Carbon nanotubes (CNTs) and graphene oxide (GO) have been considered to be effective reinforcement materials due to their exceptionally high specific surface area and desirable mechanical and electrical properties [3,4]. CNTs and GOs serve as heterogeneous nucleating agents for the crystallization of various polymers [5]. The presence of nanofillers is expected to influence the semicrystalline morphology and conformational changes, owing to different polymer chain orientation and crystal polymorphism [6,7,8]. Through control of the microstructure, carbon, and clay-based nanofillers have been found to improve the physical properties of polymers. Moreover, controlling the microstructure, carbon, and clay-based nanofillers have been found to improve the physical properties of polymers. Cellulose nanofibers, when embedded with highly ordered clay nanoplatelets, exhibited superior fire retardant properties [9]. Further, the effect of self-assembled MWCNTs was found to accelerate the electrical properties of shape-memory polymers [10].
Other materials under investigation for nucleating polymer crystallization include aluminosilicate clays such as montmorillonite. These nanoclays are layered silicates and are believed to be highly effective nucleation sites when dispersed properly, which would influence the crystallization rate of polymers [11,12]. Regardless of the type of nanofiller and/or nucleating agent added, the polymers experience a change in crystallization kinetics and crystal morphology as a result. The morphology of the nucleating agent can also impose the conformational and structural changes when the polymer crystallizes.
Studying the effect of different nanoparticles and their effect on the crystallization of PE is an interesting topic to investigate, which is evidenced by the large number of studies on the topic [13]. Most of these studies focus on the effect of nanofillers on the physical properties of the composite materials.

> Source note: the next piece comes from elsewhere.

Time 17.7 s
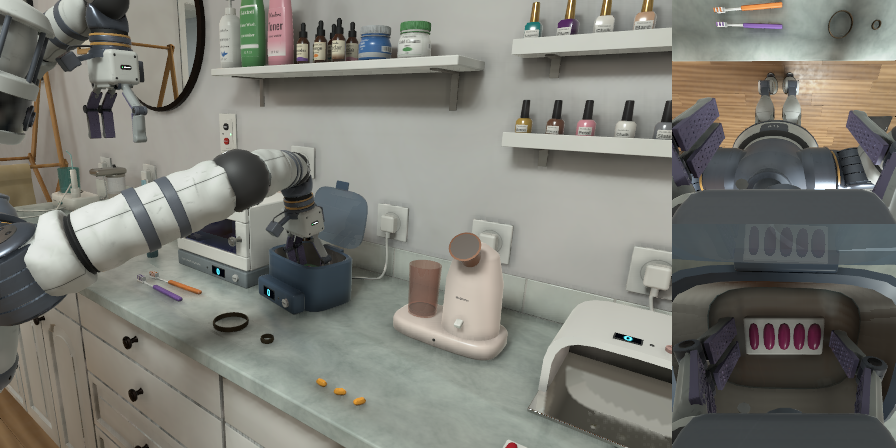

However, results featuring direct comparisons of different nucleating agents with varied structures and their subsequent effect on crystallization of LDPE are relatively scarce. When crystallizing in the presence of a nucleating agent, Bai et al. have shown that the nucleating agent not only improves the crystallization kinetics, but also affects the crystalline morphology [14]. We recently reported the effect of various crystallization parameters such as temperature, time, and polymer concentration on nanohybrid shish-kebab formation on CNTs [15].
However, the interactions during interfacial crystallization and its effect on the polymer conformational changes are not well understood. This understanding is essential to fully exploiting the potential of carbon- and clay-based nanohybrids, because these interactions control nucleation and growth and a properly ordered interfacial microstructure significantly improves the interfacial adhesion and load transfer [16,17]. Different nucleating particle types can produce different crystal morphologies resulting in varied properties among the resultant composites. The objective of this work is firstly to determine the effects of various nucleating agents (CNTs, GO, clay, and modified clay) on the crystallization of LDPE. The surface morphology of LDPE crystallized on the various nucleating agents as well as the chemical interactions within the composites were compared in order to gather new insight into the origin of the nucleating effects and to quantitatively determine their impact on crystallization.

2. Materials and Methods

2.1. Materials

Low-density polyethylene (LDPE, EM460, with melt flow index of 27 g per 10 min; density 0.918 g·cm−3) was provided by Westlake Polymers Corporation (Houston, TX, USA, October 2018). Single-walled carbon nanotubes (SWCNTs) of outer diameter 2 nm and graphene oxide (GO) were obtained from Cheap Tubes Inc, Cambridge, MA, USA. GO had lateral dimension of 300–800 nm, with a thickness of 0.7–1.2 nm, and 99% purity, as per the supplier (Sigma-Aldrich, St. Louis, MO, USA). Natural clay (Montmorillonite SiO2/Al2O3), nanoclays (surface modified with 25–30 wt.% trimethyl stearyl ammonium), and decahydronaphthalene were obtained from Sigma-Aldrich, St. Louis, MO, USA. The BET specific surface area (m2·g−1) of CNTs, graphene oxide, clay, and modified clay were 407, 350, 250, and 750, respectively.

2.2. Methodology

The nucleating agents (CNTs, GO, natural clay, and modified clay) were first sonicated in decahydronaphthalene at a concentration of ~1 mg·mL−1 in a bath sonicator (Fisher Scientific FS-30 bath sonicator with 4-kHz frequency and 150 W power, Fisher Scientific, Pittsburgh, PA, USA) for 1 h at room temperature. Solution crystallization was carried out using the following steps: (1) LDPE was dissolved in decahydronaphthalene at 120 °C in a round bottom flask. (2) After complete dissolution of LDPE (~1 h), the dispersed nucleating agent (polymer to nanofiller ratio = 5:1) was then transferred drop-wise into the dissolved polymer. (3) The LDPE- nucleating agent mixture was then agitated for 5 min, followed by crystallization at 80 °C for another 30 min in an oil bath. (4) The flask was then removed from the oil bath and allowed to rest at room temperature for an additional 30 min. (5) The solution was then poured into a Petri dish and the solvent was allowed to evaporate under a fume hood until the sample was completely dry.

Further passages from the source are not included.